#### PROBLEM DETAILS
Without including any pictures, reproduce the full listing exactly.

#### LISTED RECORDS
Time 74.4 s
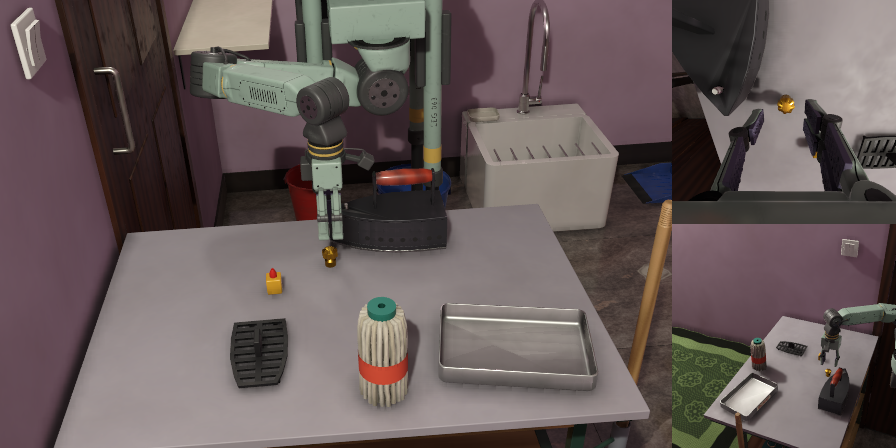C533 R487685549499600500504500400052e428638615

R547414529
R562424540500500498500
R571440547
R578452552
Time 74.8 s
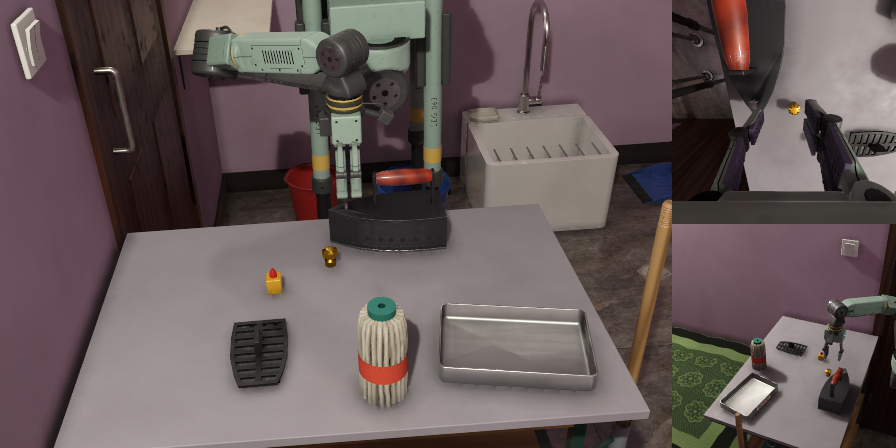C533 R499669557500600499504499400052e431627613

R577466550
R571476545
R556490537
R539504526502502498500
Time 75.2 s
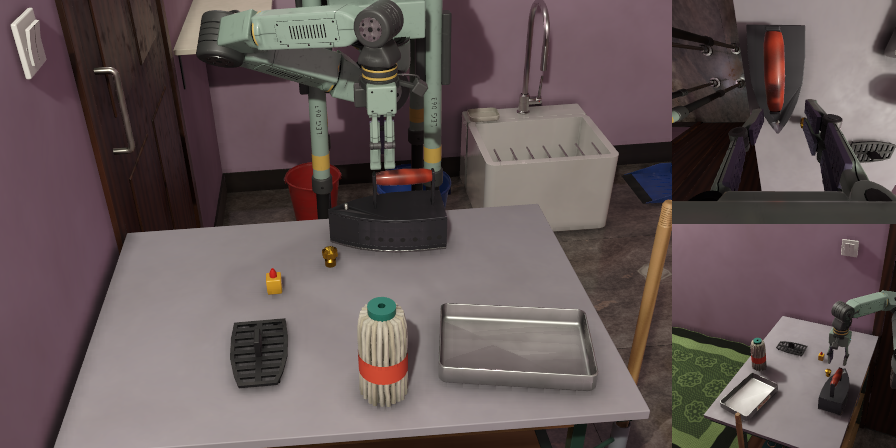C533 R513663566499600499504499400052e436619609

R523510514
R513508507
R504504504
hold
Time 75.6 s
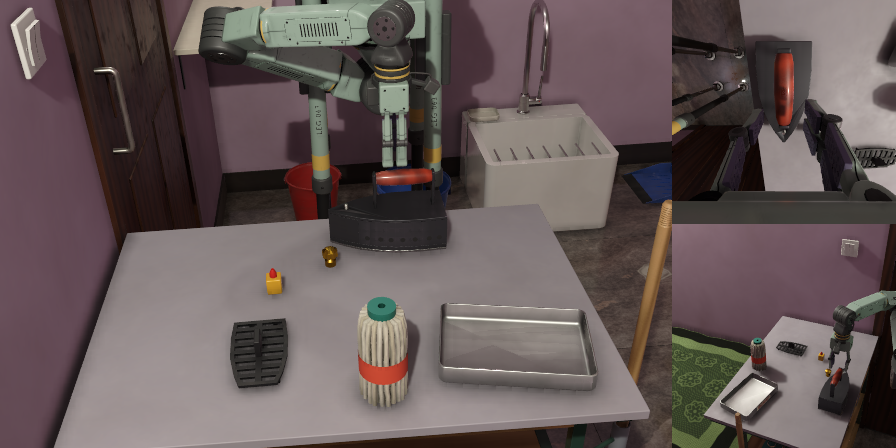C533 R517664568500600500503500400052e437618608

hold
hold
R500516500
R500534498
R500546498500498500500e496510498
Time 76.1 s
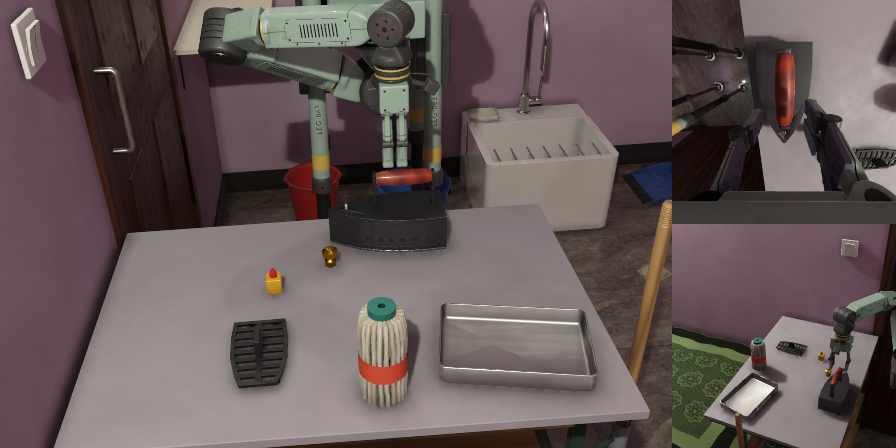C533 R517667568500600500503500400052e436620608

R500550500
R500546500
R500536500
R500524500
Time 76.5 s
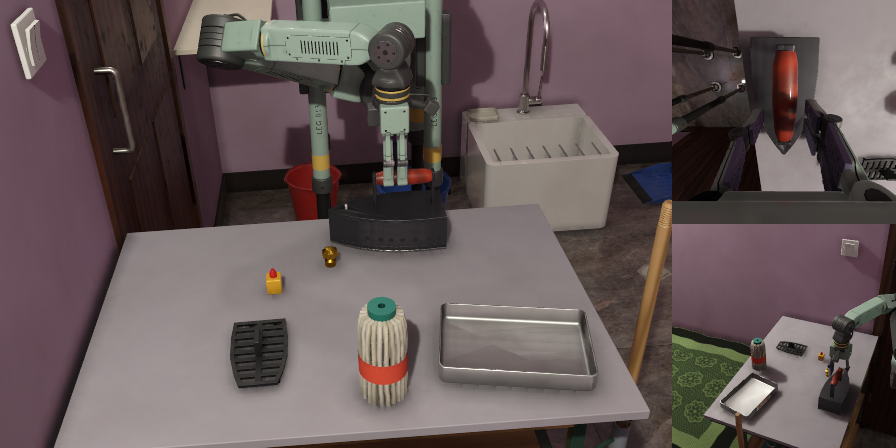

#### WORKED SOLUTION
Time 74.4 s
C533 R487685549499600500504500400052e428638615

R547414529
R562424540500500498500
R571440547
R578452552
Time 74.8 s
C533 R499669557500600499504499400052e431627613

R577466550
R571476545
R556490537
R539504526502502498500
Time 75.2 s
C533 R513663566499600499504499400052e436619609

R523510514
R513508507
R504504504
hold
Time 75.6 s
C533 R517664568500600500503500400052e437618608

hold
hold
R500516500
R500534498
R500546498500498500500e496510498
Time 76.1 s
C533 R517667568500600500503500400052e436620608

R500550500
R500546500
R500536500
R500524500
Time 76.5 s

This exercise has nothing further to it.